Vanja: "We've been talking, talking, reading pamphlets for fifty years. It's time to knock it off... until last year I too, like you, was filling my head with all this sophistry, not to look real life in the face, and I thought I was doing well. Now, if you only knew!!!I spend entire nights to gnawing with rage at having so foolishly wasted my time."
The Cherry Orchard - A place that lives only in memory. Our useless garden, our public theater, cannot be based only on numbers and cannot be evaluated only by counting how many cherries it produces from year to year. Otherwise, yesterday as today, we might as well privatize it and make lots of cottages for tourists. If there is no risk it is not Public and does not deserve to be supported by the people. If the only thought is to have more and more, to accumulate in a self-defeating way and to squeeze people next to we, if we believe in this form of slavery in the new millennium, if we stop caring about the quality of our lives through the quality of the lives of others then I wonder what we are doing, still, on a stage. And the actors wonder, too, forsaken to having to beg for attention with long emotional and ephemeral monologues about hundred-year-old closets. to having to self-assert the value of their work. We forgot about them, closed the door to double-locked and left them agonizing after exploiting their service. Here is the last image Chekhov leaves us with in the finale of Garden, the finale of a life spent on the theater. A forgotten "servant" saying to himself, or to the theater he is occupying: Firs: "... you have no strength left, you have nothing left at all, nothing, eh, good to nothing..." Then a tragic violin string to fill the scene. Anton Chekhov, after all this good jam given to him, leaves us with a sad note, as if he no longer feels like laughing. And indeed there is from crying. Or, indeed, from react by believing in the present force of Theater.
Leonardo Lidi
at 11:00
Il gabbiano
Chekhov Project - First Stage
at 15:00
Zio Vanja
Chekhov Project - Second Stage
at 19:00
The Cherry Orchard
Chekhov Project - Third Stage
Please be advised that dates and times may be subject to change.
See www.festivaldispoleto.com for updates.
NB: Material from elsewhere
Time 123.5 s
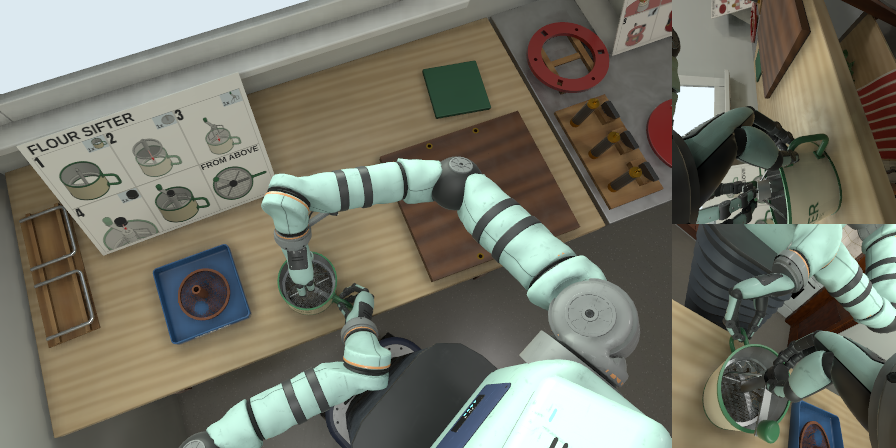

He graduated from the School of the Teatro Stabile of Turin in 2012. In his path he alternates between acting and theater directing. In these first ten years of directing work he stands out for his ability and productivity, winning to just 32 years old the Italian theater critics' award. Since September 2021 he has been teaching coordinator of the school of the Teatro Stabile di Torino and since 2022 Artistic Director of the San Ginesio Festival. Among the shows from he directed are. Spettri di Ibsen (Venice Biennale 2018), Williams' The Glass Zoo, Lorca's La casa di Bernarda Alba , D'Annunzio's La città morta, Strindberg's La signorina Giulia (Festival dei Due Mondi 2021) and Molière's Il Misantropo. He also works on contemporary drama texts and inopera opera. In 2022 together with the Teatro Stabile dell'Umbria he begins a trilogy on Anton Čechov. First stage of the three-year project is. Il gabbiano. In the same year he is a finalist candidate for the Ubu Prize for Best Director with La signorina Giulia. In 2023 he directs . Zio Vanja, the second stage of the Čechov Project, a play with which he is a finalist candidate for best director at the Ubu 2023. The last chapter of the trilogy is The Cherry Orchard (2024).